Yeri göğü yaratan kâinatın sahibi; makro alemde uçsuz bucaksız evrenin nizamını var eden, mikro alemde gözümüzle göremediğimiz varlıklara hükmeden Allah var. Eşi benzeri olmayan, tapılacak olan Allah bizden kendisini tanımamızı, akletmemizi istiyor. Kulluk, fıtrat gereği insanın güvende olduğunu hissettiği güçlü bir varlığa sığınması. Gücü de yaratan Allah’ı gönderdiği peygamberler ve kitaplar ile tanıyoruz. Tüm semavi dinler için vazgeçilmez olan, kâinatın ulu mimarı veya evrenin yaratıcısı olan tanrı; sığınılacak ve muhtaç olunacak tek kapı…
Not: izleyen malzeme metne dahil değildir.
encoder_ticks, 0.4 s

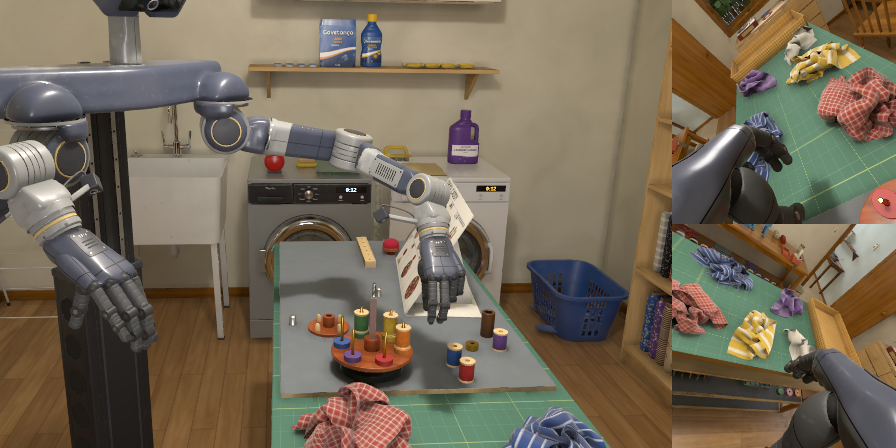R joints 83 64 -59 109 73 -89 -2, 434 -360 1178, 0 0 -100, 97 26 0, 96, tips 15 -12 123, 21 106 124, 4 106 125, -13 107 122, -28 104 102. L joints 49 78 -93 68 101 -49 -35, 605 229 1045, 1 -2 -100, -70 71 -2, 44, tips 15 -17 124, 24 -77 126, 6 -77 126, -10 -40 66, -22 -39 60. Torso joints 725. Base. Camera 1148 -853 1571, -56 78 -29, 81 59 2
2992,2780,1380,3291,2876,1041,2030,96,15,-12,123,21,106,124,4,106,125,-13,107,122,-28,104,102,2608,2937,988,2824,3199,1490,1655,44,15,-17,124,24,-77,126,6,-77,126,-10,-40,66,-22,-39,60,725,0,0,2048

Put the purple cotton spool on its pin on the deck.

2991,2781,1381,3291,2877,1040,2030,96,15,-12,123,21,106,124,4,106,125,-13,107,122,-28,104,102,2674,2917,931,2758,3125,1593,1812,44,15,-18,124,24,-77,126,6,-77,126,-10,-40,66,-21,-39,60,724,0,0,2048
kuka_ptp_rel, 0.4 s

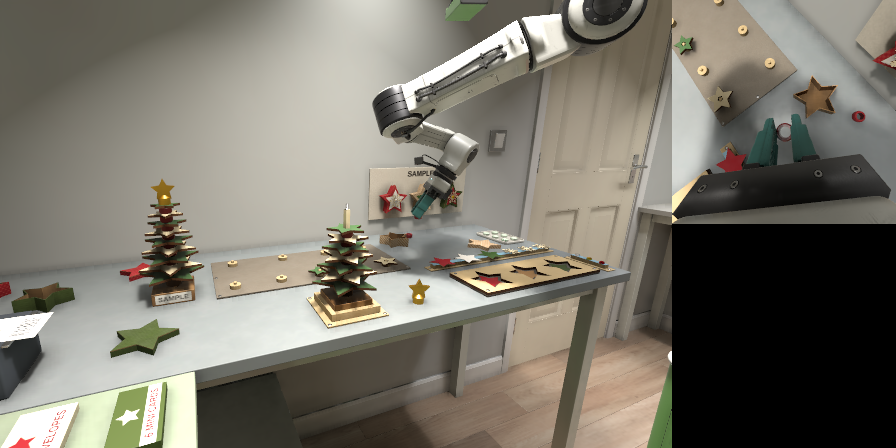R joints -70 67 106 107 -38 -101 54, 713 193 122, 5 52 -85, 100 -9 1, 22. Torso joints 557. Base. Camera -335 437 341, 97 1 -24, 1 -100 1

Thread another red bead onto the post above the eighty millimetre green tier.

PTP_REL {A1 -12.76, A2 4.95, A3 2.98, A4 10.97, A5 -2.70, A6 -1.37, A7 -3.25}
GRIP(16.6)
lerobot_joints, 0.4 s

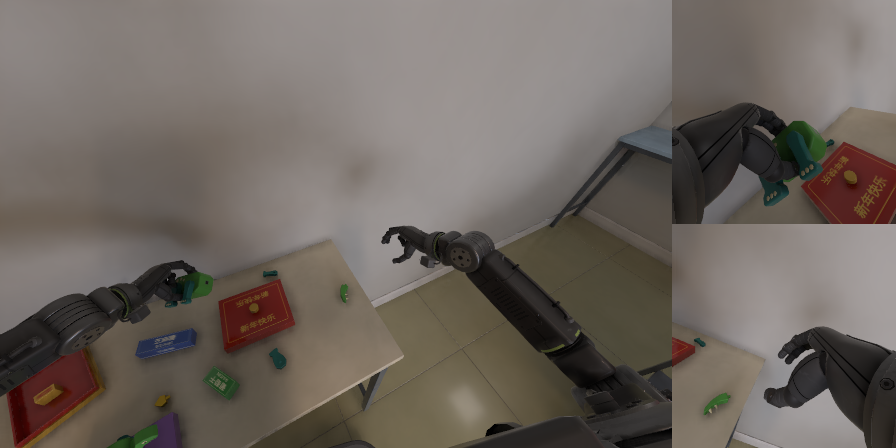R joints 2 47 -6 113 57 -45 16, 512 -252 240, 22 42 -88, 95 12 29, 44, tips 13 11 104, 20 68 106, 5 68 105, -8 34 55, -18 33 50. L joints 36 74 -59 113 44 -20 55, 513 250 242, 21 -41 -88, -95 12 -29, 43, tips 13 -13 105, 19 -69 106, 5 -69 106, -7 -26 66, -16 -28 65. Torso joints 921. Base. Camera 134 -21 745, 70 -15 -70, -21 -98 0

İnanmayan insanlar veya bu şuuru içselleştirememiş inandığını söyleyen insanlar için farklı kapıların arayışı normaldir. Bu durum ikrar edilmese bile, kişinin kendi nefsini, egosunu, idealini, toplumu, devleti, serveti, güç sahiplerini ve kişileri putlaştırmaya kadar gidebilir. Evrensel değerlerin, insanlığın ortak kabullerinin, sağduyunun, aklın zaman içerisinde kaybolduğu durumların ve neticesinde savaşların, açlığın, adaletsizliğin ana sebebi budur…
Aleme nizam verme iddiasında olan insanların bu şuurdan yoksun olması, kendi süfli emelleri için, dünya menfaati için kula kulluk etmesi zaman içerisindeki yozlaşma ile benimsenir oldu. Halbuki hem Allah’ın kuluyum deyip hem de güce kayıtsız şartsız bağlanmak hiçbir dinde hoş görülmemiştir. Peygamberler dahi tüm semavi dinlerde Allah korumasa hata yapabilir iken, kurumları, kişileri hatasız addedip, peşinden gitmek hatta cansiperane savunmak, hatalarına ortak olmak değil midir?” Kişi sevdiği ile beraberdir” ve bu söz ahiret inancı olanlar için ölümden sonraki hayatı da işaret ederken…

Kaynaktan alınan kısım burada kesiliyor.